The pulse to 0 mV promotes inactivation from the open state (Figure 3D, thick arrow near 0 mV), but VGCC can also inactivate from “intermediate” closed states (Zhang et al., 1994; Patil et al., 1998; Yasuda et al., 2004; Bähring and Covarrubias, 2011; Sheng et al., 2012), e.g., when the cell is at −60 mV, as compared to the limited inactivation from “deep” closed states that are far from the open state, e.g., when the cell is at −100 mV (Figure 3D, thick arrow near −60 mV, and small arrow near −100 mV). To investigate whether Gem slows recovery from closed-state inactivation, we wanted to study steady state inactivation, but steady state took 5–8 min to reach in the presence of Gem. So instead, we compared currents elicited from resting potentials during which channels are expected to be closed, waiting 8–10 min at each, before measuring peak currents (Figure 3E), similar to (Yasuda et al., 2004)); we used −60 mV and −100 mV. In the absence of Gem, and with some channels locked in the inactivated state at −60 mV, we found that cells recovered 1.77 fold more current when transferred to a holding potential of −100 mV. However, in the presence of Gem, cells recovered 4.4-fold more current upon switching from −60 mV to −100 mV (Figure 3F, p < 0.05), suggesting that a larger proportion of channels at −60 mV is in the closed inactivated state. This was reversible and the switch from a holding potential of −100 mV to −60 mV inactivated more channels in the presence of Gem (36% ± 17 inactivation with Gem versus 15% ± 13 without Gem; p < 0.01, Supplementary Figure S2). Future experiments will investigate biophysical properties that will help determine the different state transition rates and help model Gem’s action, but the current results indicate that Gem likely stabilizes one or more inactivated states.
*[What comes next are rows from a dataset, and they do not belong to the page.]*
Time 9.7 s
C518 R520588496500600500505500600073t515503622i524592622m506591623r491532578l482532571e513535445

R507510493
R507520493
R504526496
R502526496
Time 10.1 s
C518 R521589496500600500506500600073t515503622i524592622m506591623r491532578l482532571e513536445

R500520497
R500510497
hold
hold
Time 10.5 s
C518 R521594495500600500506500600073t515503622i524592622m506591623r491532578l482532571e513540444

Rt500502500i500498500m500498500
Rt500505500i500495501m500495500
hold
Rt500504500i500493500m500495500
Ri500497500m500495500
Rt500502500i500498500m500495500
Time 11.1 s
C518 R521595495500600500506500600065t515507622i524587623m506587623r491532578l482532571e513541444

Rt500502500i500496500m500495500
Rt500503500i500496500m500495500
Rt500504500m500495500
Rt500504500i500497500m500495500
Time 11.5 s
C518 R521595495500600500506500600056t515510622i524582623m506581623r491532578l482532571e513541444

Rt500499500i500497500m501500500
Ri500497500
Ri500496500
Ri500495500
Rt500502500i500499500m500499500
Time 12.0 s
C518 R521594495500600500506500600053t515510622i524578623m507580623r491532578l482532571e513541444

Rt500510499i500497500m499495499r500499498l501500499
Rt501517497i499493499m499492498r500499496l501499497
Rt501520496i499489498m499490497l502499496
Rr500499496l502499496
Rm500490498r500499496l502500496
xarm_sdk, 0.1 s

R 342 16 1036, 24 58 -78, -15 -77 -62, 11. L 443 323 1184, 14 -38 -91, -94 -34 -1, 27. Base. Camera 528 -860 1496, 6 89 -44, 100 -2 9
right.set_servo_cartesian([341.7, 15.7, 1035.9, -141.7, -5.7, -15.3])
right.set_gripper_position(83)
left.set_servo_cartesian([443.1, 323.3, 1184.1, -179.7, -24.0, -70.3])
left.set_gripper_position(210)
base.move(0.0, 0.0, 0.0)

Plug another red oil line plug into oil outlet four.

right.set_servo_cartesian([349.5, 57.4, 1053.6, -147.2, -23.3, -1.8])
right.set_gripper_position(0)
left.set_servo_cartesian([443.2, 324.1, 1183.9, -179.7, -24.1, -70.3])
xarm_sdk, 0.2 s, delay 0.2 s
Gem differentially inhibits WT channels versus those associated with channelopathies

We next wondered whether Gem inhibition could be a contributing factor in channelopathies, many of which are associated with altered inactivation properties. One of the most studied calcium channelopathies, Timothy Syndrome (TS), is an L-type Cav1.2 channelopathy characterized by arrhythmias and, often, autism or autism spectrum disorder (Splawski et al., 2004). Different mutations can cause TS; most of which are similarly malpositioned at the very proximal end of the I-II loop, where a glycine residue is thought to act as a the flexible hinge for a hinged-lid mechanism that inactivates the channel (Stotz et al., 2000). Thus, the G406R mutation, which can be found in either one of the alternatively spliced exons 8 and 8a, and the G402S mutation in exon 8 (Splawski et al., 2004; 2005; Fröhler et al., 2014), all severely reduce channel inactivation (Splawski et al., 2004; Barrett and Tsien, 2008). Previous studies showed normal inhibition of TS channels by RGKs (Krey and Dolmetsch, 2009; Krey et al., 2013).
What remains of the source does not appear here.